Sega needed an answer to Sony and that was the Sega Dreamcast, the way Sega went about it was a strange one because the American arm of Sega developed the Dreamcast with a company called 3Dfx which would develop chips for the console, or so they thought. Instead, the Japanese arm of the company went with NEC instead despite big video games developers allegedly telling the company otherwise. It may or may not have affected EA’s decision to not provide games for the console, but there are other reported reasons.


EA did not kill the Dreamcast though, and whilst Sega would miss EA’s high selling sports games, you can argue that Sega’s own sports offerings were and still are superior to EA’s current offerings. If EA had developed games for the Dreamcast then you’d argue that it’s biggest rivals in the sports games market 2K wouldn’t exist as they started with Sega.


Enough on EA let’s look at this amazing console, I never had a Dreamcast as a kid, but I always wanted one and so during the pandemic I finally got my dream console. First game I played was Sonic Adventure, the graphics are quite comparable to modern graphics, the console was the first to bring online gameplay into existence and yes it was exnihilated by the PlayStation 2 in terms of sales it was a throw at the wall and see what stuck. It’s a beautiful piece of tech and there’s a reason why it’s held in such high regards to this day.

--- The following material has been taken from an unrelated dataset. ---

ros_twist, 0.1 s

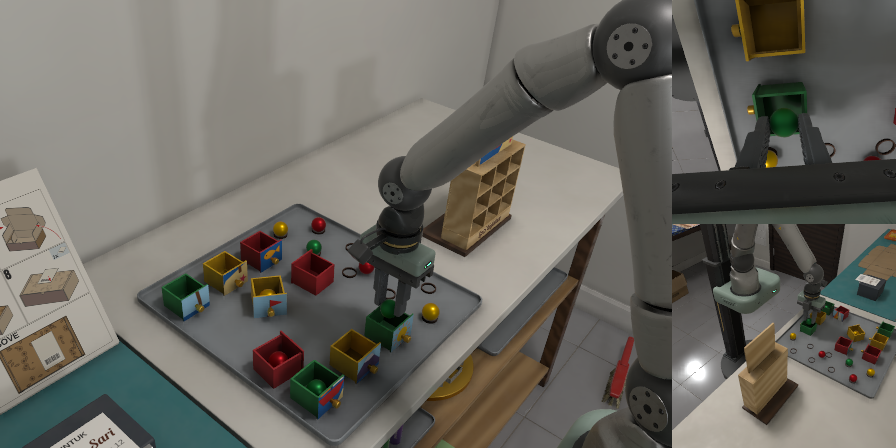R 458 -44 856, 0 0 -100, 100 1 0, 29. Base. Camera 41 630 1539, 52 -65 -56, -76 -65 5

What’s not to love about the Dreamcast, from amazing graphics for it’s time, to online features and that amazing start up sound. The only sad feeling I get from it, is that it was withdrawn to soon from the marketplace and was really the death of Sega as we knew it.

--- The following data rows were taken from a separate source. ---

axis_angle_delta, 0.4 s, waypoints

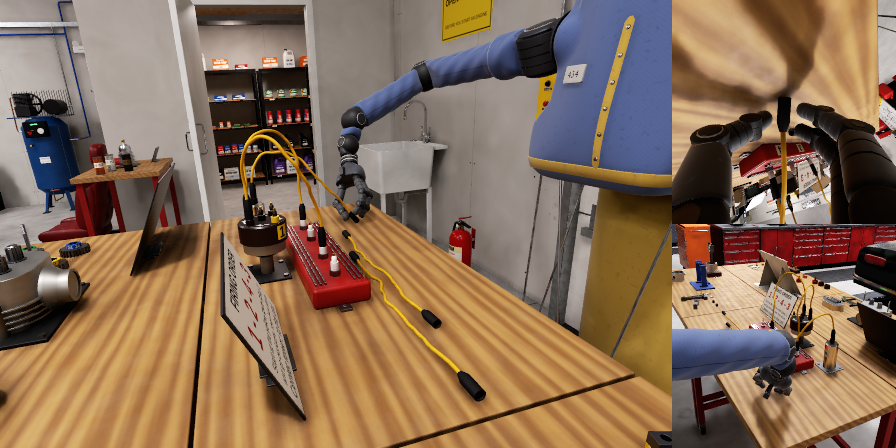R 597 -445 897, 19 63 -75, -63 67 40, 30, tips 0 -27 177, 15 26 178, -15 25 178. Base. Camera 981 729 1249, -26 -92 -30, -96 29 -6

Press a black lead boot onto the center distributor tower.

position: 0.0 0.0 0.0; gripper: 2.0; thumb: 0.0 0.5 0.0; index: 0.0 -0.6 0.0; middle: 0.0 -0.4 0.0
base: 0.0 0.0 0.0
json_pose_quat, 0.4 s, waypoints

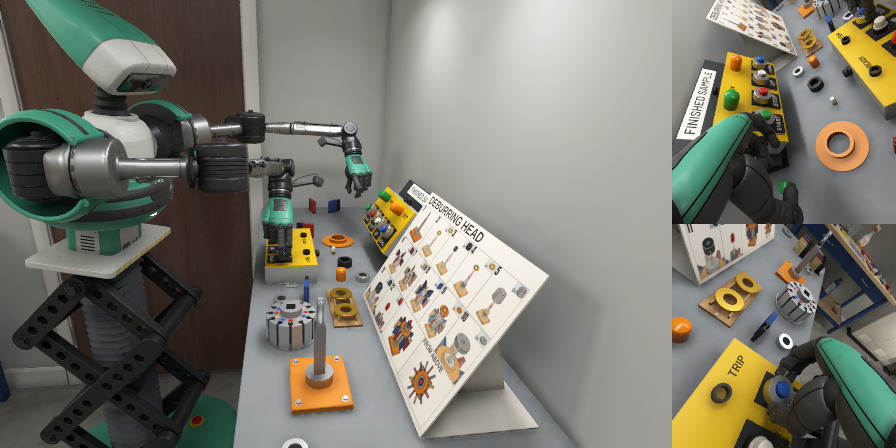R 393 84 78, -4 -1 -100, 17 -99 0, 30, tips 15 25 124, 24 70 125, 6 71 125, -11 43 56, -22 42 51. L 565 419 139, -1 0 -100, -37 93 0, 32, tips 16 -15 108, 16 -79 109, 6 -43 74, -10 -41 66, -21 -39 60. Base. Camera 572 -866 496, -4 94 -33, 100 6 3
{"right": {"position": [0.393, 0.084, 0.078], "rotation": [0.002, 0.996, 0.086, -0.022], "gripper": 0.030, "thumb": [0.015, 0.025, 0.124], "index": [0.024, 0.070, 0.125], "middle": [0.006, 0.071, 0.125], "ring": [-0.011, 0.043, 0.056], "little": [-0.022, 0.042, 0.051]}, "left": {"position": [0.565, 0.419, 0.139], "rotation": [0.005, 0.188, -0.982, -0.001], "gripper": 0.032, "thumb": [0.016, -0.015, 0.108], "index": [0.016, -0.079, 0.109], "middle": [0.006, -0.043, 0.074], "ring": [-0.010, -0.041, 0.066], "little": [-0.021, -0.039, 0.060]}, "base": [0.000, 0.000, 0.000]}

Sega today is a shadow of its former self, relying on its sister company Sammy’s pachinko machines and it’s IP (mostly sonic) to make money. But if I can make one final point for any Xbox fans, a lot of the original Xbox shares a lot with the Dreamcast, and whilst there’s no actually successor to the Dreamcast you could consider Microsoft and the Xbox the successor of Sega’s console.